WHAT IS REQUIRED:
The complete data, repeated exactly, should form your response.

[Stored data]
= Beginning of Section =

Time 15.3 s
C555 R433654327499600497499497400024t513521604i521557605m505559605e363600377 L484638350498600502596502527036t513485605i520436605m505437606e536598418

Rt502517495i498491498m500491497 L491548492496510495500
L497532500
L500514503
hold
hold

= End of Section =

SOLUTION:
Time 15.3 s
C555 R433654327499600497499497400024t513521604i521557605m505559605e363600377 L484638350498600502596502527036t513485605i520436605m505437606e536598418

Rt502517495i498491498m500491497 L491548492496510495500
L497532500
L500514503
hold
hold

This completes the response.